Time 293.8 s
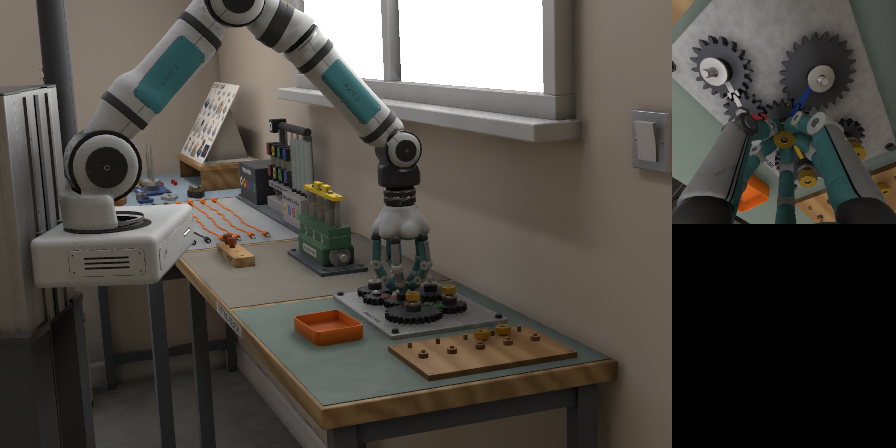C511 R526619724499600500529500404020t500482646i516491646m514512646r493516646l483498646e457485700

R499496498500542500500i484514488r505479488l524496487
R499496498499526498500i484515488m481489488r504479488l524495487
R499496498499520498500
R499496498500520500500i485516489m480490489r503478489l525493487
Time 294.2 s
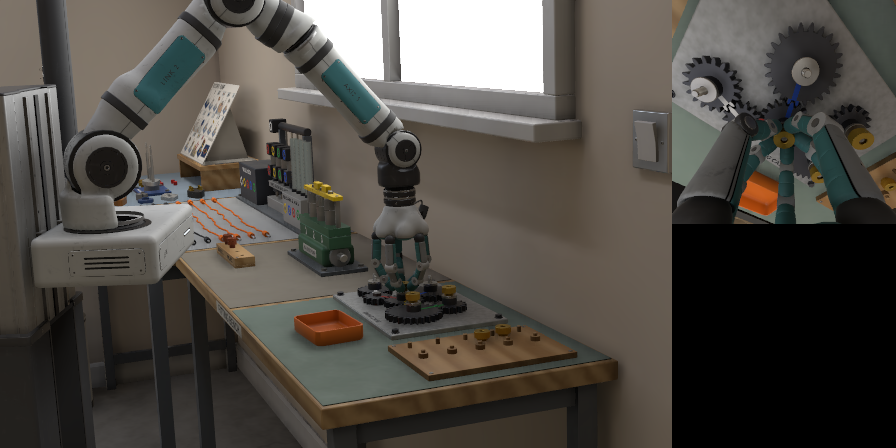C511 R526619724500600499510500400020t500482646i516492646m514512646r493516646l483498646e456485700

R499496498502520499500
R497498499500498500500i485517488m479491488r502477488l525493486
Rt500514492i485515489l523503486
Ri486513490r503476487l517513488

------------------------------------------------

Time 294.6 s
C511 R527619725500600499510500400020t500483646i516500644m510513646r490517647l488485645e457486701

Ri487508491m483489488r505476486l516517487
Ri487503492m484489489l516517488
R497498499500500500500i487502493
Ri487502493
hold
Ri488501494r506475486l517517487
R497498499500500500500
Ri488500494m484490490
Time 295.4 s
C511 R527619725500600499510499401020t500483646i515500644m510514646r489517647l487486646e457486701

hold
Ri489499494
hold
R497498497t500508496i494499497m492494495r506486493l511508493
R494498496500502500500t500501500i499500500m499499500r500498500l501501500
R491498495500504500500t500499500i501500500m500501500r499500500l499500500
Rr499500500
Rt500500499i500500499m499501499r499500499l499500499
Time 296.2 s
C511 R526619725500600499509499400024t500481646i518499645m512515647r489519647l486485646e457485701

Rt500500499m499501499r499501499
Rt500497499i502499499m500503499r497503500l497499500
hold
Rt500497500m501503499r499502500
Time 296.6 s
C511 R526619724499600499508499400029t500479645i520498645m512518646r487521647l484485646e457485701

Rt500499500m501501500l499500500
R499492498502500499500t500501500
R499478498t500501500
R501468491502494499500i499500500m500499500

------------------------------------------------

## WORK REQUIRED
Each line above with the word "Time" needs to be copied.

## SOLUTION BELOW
Time 293.8 s
Time 294.2 s
Time 294.6 s
Time 295.4 s
Time 296.2 s
Time 296.6 s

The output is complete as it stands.